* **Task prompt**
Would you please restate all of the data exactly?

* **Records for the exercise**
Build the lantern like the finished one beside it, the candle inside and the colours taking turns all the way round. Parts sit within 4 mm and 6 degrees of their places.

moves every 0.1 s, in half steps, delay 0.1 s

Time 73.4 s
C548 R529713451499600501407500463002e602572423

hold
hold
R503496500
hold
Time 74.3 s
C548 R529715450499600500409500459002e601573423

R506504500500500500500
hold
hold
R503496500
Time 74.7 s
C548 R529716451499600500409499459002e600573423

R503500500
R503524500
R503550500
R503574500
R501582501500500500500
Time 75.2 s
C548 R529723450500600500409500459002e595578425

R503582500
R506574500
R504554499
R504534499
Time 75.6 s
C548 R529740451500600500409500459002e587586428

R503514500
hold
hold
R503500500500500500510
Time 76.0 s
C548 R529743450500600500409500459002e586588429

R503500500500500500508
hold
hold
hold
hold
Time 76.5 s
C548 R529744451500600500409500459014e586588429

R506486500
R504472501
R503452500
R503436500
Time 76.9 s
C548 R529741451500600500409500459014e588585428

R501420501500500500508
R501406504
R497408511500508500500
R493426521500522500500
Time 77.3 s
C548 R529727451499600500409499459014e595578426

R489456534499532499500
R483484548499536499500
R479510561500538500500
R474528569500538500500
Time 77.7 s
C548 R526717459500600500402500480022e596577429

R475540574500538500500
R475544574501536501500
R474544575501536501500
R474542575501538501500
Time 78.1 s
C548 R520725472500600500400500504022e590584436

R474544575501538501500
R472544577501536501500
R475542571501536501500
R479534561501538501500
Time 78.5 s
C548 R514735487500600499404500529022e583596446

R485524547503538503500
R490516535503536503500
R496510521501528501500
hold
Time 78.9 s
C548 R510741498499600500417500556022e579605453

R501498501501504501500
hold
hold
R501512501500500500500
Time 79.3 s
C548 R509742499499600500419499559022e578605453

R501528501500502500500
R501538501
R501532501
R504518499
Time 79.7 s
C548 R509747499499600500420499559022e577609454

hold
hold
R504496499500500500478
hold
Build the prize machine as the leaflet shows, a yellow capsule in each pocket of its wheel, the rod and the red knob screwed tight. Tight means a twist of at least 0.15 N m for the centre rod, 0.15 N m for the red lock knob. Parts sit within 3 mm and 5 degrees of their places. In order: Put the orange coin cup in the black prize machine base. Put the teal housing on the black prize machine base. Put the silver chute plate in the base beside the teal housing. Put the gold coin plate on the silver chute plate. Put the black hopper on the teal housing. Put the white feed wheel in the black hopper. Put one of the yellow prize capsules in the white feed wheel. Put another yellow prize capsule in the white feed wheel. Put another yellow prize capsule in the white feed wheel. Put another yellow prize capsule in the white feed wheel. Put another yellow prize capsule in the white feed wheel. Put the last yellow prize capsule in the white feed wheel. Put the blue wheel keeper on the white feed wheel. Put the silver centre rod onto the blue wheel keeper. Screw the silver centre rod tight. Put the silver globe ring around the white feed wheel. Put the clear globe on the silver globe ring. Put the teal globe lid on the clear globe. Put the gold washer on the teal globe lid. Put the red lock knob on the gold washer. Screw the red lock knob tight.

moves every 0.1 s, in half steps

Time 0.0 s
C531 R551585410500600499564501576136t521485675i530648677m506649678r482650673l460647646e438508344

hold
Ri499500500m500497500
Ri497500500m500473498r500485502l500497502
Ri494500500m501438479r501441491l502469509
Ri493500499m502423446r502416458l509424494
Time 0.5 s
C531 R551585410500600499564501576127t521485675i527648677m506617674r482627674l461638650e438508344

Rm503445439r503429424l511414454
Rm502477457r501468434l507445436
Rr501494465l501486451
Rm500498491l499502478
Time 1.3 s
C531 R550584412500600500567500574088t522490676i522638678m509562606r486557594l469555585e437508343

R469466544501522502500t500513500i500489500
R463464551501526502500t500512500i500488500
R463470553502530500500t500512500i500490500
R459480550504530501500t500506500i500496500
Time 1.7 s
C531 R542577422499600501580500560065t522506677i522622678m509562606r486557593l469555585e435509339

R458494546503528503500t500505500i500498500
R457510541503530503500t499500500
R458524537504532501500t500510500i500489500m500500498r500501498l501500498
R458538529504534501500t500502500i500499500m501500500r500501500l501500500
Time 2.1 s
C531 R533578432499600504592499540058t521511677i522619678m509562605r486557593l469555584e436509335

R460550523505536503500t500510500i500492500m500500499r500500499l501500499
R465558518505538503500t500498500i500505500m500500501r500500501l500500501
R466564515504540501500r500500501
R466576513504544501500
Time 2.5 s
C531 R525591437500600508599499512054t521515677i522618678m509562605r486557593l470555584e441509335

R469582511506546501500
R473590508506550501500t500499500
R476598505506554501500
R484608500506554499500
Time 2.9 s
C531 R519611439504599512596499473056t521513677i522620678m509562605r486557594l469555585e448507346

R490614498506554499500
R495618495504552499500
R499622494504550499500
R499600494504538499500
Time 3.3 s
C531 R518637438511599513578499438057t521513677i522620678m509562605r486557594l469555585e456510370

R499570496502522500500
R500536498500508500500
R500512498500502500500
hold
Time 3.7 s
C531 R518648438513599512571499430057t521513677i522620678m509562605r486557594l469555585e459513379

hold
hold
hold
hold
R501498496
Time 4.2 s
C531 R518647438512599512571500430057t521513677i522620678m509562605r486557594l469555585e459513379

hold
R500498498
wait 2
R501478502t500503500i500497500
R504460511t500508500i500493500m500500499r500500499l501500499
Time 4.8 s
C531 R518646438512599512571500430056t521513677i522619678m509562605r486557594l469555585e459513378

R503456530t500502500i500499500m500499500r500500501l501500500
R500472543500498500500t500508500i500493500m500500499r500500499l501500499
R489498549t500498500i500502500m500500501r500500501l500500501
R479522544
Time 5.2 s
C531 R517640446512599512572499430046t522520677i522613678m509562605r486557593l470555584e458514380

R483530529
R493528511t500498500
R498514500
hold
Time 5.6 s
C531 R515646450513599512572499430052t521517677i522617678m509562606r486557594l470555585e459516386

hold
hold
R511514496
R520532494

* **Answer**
Build the lantern like the finished one beside it, the candle inside and the colours taking turns all the way round. Parts sit within 4 mm and 6 degrees of their places.

moves every 0.1 s, in half steps, delay 0.1 s

Time 73.4 s
C548 R529713451499600501407500463002e602572423

hold
hold
R503496500
hold
Time 74.3 s
C548 R529715450499600500409500459002e601573423

R506504500500500500500
hold
hold
R503496500
Time 74.7 s
C548 R529716451499600500409499459002e600573423

R503500500
R503524500
R503550500
R503574500
R501582501500500500500
Time 75.2 s
C548 R529723450500600500409500459002e595578425

R503582500
R506574500
R504554499
R504534499
Time 75.6 s
C548 R529740451500600500409500459002e587586428

R503514500
hold
hold
R503500500500500500510
Time 76.0 s
C548 R529743450500600500409500459002e586588429

R503500500500500500508
hold
hold
hold
hold
Time 76.5 s
C548 R529744451500600500409500459014e586588429

R506486500
R504472501
R503452500
R503436500
Time 76.9 s
C548 R529741451500600500409500459014e588585428

R501420501500500500508
R501406504
R497408511500508500500
R493426521500522500500
Time 77.3 s
C548 R529727451499600500409499459014e595578426

R489456534499532499500
R483484548499536499500
R479510561500538500500
R474528569500538500500
Time 77.7 s
C548 R526717459500600500402500480022e596577429

R475540574500538500500
R475544574501536501500
R474544575501536501500
R474542575501538501500
Time 78.1 s
C548 R520725472500600500400500504022e590584436

R474544575501538501500
R472544577501536501500
R475542571501536501500
R479534561501538501500
Time 78.5 s
C548 R514735487500600499404500529022e583596446

R485524547503538503500
R490516535503536503500
R496510521501528501500
hold
Time 78.9 s
C548 R510741498499600500417500556022e579605453

R501498501501504501500
hold
hold
R501512501500500500500
Time 79.3 s
C548 R509742499499600500419499559022e578605453

R501528501500502500500
R501538501
R501532501
R504518499
Time 79.7 s
C548 R509747499499600500420499559022e577609454

hold
hold
R504496499500500500478
hold
Build the prize machine as the leaflet shows, a yellow capsule in each pocket of its wheel, the rod and the red knob screwed tight. Tight means a twist of at least 0.15 N m for the centre rod, 0.15 N m for the red lock knob. Parts sit within 3 mm and 5 degrees of their places. In order: Put the orange coin cup in the black prize machine base. Put the teal housing on the black prize machine base. Put the silver chute plate in the base beside the teal housing. Put the gold coin plate on the silver chute plate. Put the black hopper on the teal housing. Put the white feed wheel in the black hopper. Put one of the yellow prize capsules in the white feed wheel. Put another yellow prize capsule in the white feed wheel. Put another yellow prize capsule in the white feed wheel. Put another yellow prize capsule in the white feed wheel. Put another yellow prize capsule in the white feed wheel. Put the last yellow prize capsule in the white feed wheel. Put the blue wheel keeper on the white feed wheel. Put the silver centre rod onto the blue wheel keeper. Screw the silver centre rod tight. Put the silver globe ring around the white feed wheel. Put the clear globe on the silver globe ring. Put the teal globe lid on the clear globe. Put the gold washer on the teal globe lid. Put the red lock knob on the gold washer. Screw the red lock knob tight.

moves every 0.1 s, in half steps

Time 0.0 s
C531 R551585410500600499564501576136t521485675i530648677m506649678r482650673l460647646e438508344

hold
Ri499500500m500497500
Ri497500500m500473498r500485502l500497502
Ri494500500m501438479r501441491l502469509
Ri493500499m502423446r502416458l509424494
Time 0.5 s
C531 R551585410500600499564501576127t521485675i527648677m506617674r482627674l461638650e438508344

Rm503445439r503429424l511414454
Rm502477457r501468434l507445436
Rr501494465l501486451
Rm500498491l499502478
Time 1.3 s
C531 R550584412500600500567500574088t522490676i522638678m509562606r486557594l469555585e437508343

R469466544501522502500t500513500i500489500
R463464551501526502500t500512500i500488500
R463470553502530500500t500512500i500490500
R459480550504530501500t500506500i500496500
Time 1.7 s
C531 R542577422499600501580500560065t522506677i522622678m509562606r486557593l469555585e435509339

R458494546503528503500t500505500i500498500
R457510541503530503500t499500500
R458524537504532501500t500510500i500489500m500500498r500501498l501500498
R458538529504534501500t500502500i500499500m501500500r500501500l501500500
Time 2.1 s
C531 R533578432499600504592499540058t521511677i522619678m509562605r486557593l469555584e436509335

R460550523505536503500t500510500i500492500m500500499r500500499l501500499
R465558518505538503500t500498500i500505500m500500501r500500501l500500501
R466564515504540501500r500500501
R466576513504544501500
Time 2.5 s
C531 R525591437500600508599499512054t521515677i522618678m509562605r486557593l470555584e441509335

R469582511506546501500
R473590508506550501500t500499500
R476598505506554501500
R484608500506554499500
Time 2.9 s
C531 R519611439504599512596499473056t521513677i522620678m509562605r486557594l469555585e448507346

R490614498506554499500
R495618495504552499500
R499622494504550499500
R499600494504538499500
Time 3.3 s
C531 R518637438511599513578499438057t521513677i522620678m509562605r486557594l469555585e456510370

R499570496502522500500
R500536498500508500500
R500512498500502500500
hold
Time 3.7 s
C531 R518648438513599512571499430057t521513677i522620678m509562605r486557594l469555585e459513379

hold
hold
hold
hold
R501498496
Time 4.2 s
C531 R518647438512599512571500430057t521513677i522620678m509562605r486557594l469555585e459513379

hold
R500498498
wait 2
R501478502t500503500i500497500
R504460511t500508500i500493500m500500499r500500499l501500499
Time 4.8 s
C531 R518646438512599512571500430056t521513677i522619678m509562605r486557594l469555585e459513378

R503456530t500502500i500499500m500499500r500500501l501500500
R500472543500498500500t500508500i500493500m500500499r500500499l501500499
R489498549t500498500i500502500m500500501r500500501l500500501
R479522544
Time 5.2 s
C531 R517640446512599512572499430046t522520677i522613678m509562605r486557593l470555584e458514380

R483530529
R493528511t500498500
R498514500
hold
Time 5.6 s
C531 R515646450513599512572499430052t521517677i522617678m509562606r486557594l470555585e459516386

hold
hold
R511514496
R520532494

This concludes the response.